O que aprendi conversando com 100 startups

Marcelo Henrique
Compartilhando conhecimento
7 min readJun 6, 2018

Recentemente, devido a um projeto, tive a oportunidade de conversar com mais de 100 empreendedores e co-empreendedores de startups em diversos ambientes de inovação da cidade de São Paulo. Durante o período de seis semanas entrevistamos startups de diferentes setores, propostas de valor e níveis de maturidade, ou seja, desde negócios em fases mais iniciais como ideação e validação de hipóteses de valor, até negócios em processo de crescimento acelerado. Foi uma experiência muito enriquecedora e também desafiadora. Mas o importante é que dela surgiram alguns insights.

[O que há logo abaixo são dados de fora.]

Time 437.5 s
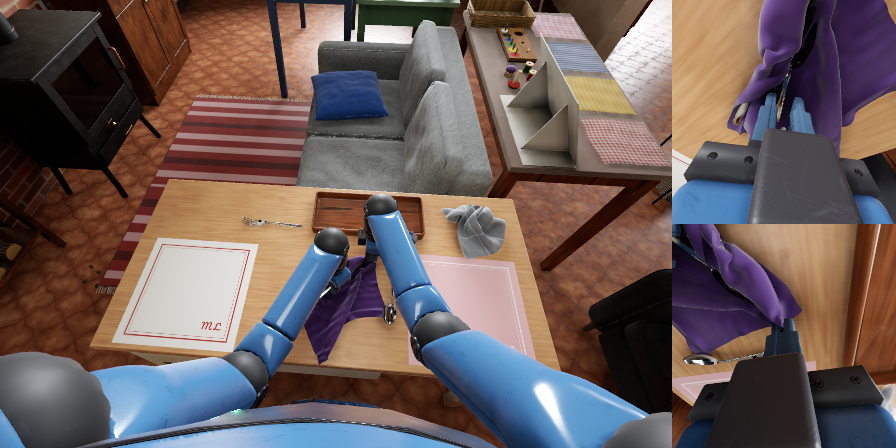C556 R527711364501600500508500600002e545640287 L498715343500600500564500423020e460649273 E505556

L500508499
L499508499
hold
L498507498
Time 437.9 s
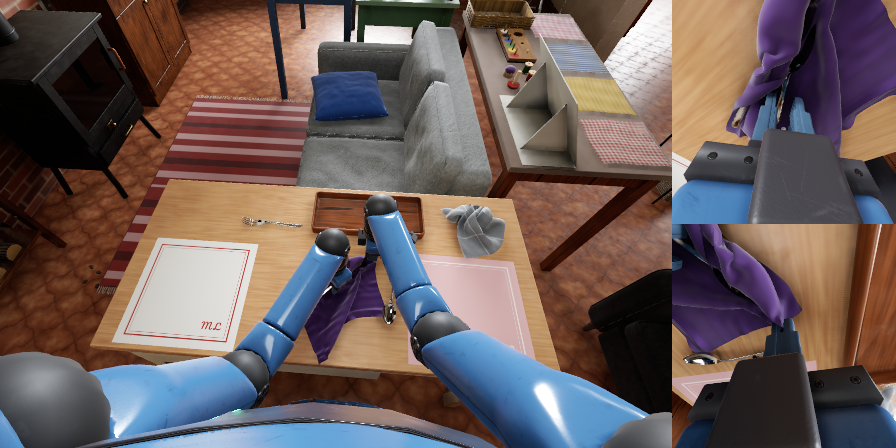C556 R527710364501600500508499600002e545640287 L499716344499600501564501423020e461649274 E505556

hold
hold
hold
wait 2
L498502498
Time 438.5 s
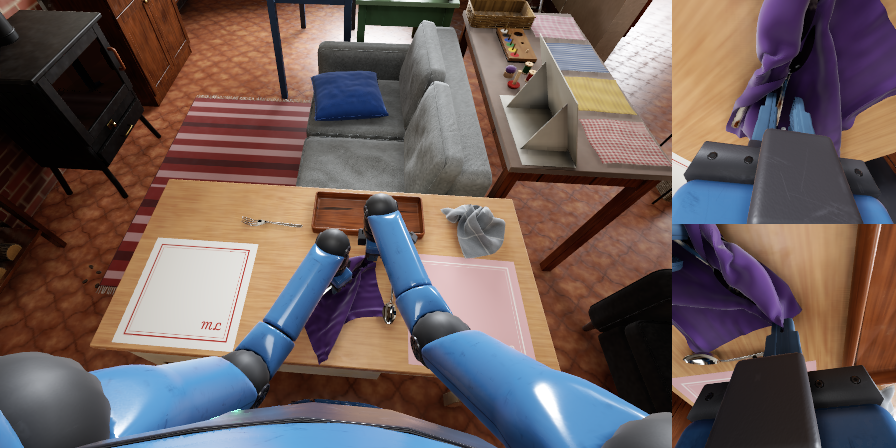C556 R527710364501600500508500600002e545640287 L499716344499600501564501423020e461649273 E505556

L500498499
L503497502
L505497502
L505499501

Desta forma, o que irei compartilhar aqui são algumas percepções particulares dessa experiência e dos discursos de nossos participantes. Por isso, não são uma regra ou uma verdade absoluta. Mas desejo sinceramente que sejam utilizadas como um exercício crítico e construtivo para os nossos empreendedores em suas jornadas.

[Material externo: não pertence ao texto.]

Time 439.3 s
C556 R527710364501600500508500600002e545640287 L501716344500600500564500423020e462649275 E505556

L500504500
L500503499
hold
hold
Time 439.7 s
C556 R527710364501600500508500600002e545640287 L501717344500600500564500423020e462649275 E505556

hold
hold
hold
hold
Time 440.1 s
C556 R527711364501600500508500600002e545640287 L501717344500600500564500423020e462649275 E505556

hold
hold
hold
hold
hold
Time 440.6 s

  • Não existe um método ou solução única para o desenvolvimento de uma startup. Podemos, sem dúvidas, encontrar diversos guias ou mapas de orientação que podem e devem ser utilizados pelo negócio nesse processo. No entanto é notável que na grande maioria dos casos eles são sempre adaptados conforme a necessidade da startup e dos requisitos do ambiente de negócio no qual desenvolve. Os princípios e a essência, contudo, continuam fundamentais. Assim, Scrum e Kanbam se unem e formam o Scrumbam e o Desenvolvimento de Clientes e o Startup Enxuta se unem aos 24 passos para construir uma startup de sucesso de Bill Aulet para criar um novo método, por exemplo.

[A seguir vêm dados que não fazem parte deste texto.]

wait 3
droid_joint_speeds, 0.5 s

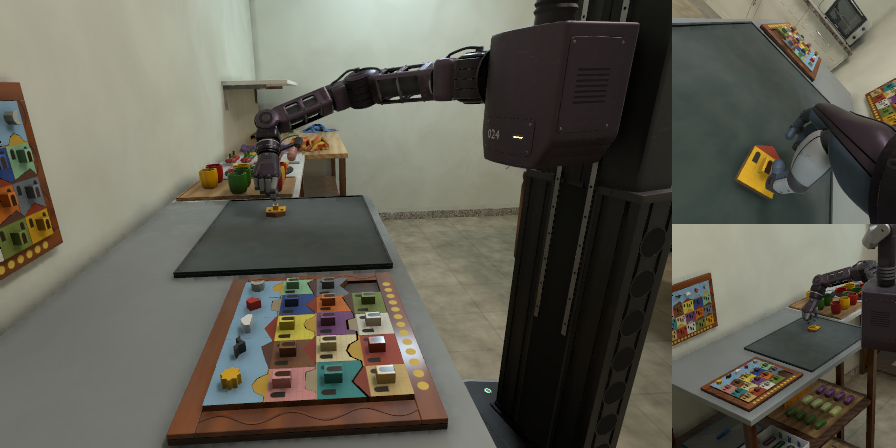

  • Cada startup possui uma trajetória particular, o que a faz desenvolver suas próprias rotinas, processos e aprendizados, conforme as experimentações que ela realiza, os resultados que obtém e as exigência do ambiente no qual se encontra inserida. Desta forma, nesse continuum evolutivo, essas rotinas, processos e aprendizados acabam por se traduzirem em suas culturas e o seu modo de fazer, ou colocar em prática. Não por acaso podemos encontrar multi-microculturas dentro uma mesma mega-cultura que chamamos de startup. Isso se traduz também na originalidade dos processos e quanto mais difícil um processo fica de ser imitado, mais vantagem competitiva.
  • Ainda que possa parecer estranho, desenvolver processos de gestão mais robustos em etapas iniciais, o que não quer dizer adquirir inflexibilidade e alta burocracria já no início do negócio, pode minimizar dores potenciais futuras no processo de crescimento e amadurecimento da startup, que requerem consequentemente o desenvolvimento de processos mais estruturados para sua solução. Em outras palavras, ainda que a administração possa parecer inicialmente entediante ou mesmo uma barreira, quanto antes a startup desenvolvê-la, menor o impacto das dores causadas pelo crescimento natural do negócio e pela necessidade de administrá-lo.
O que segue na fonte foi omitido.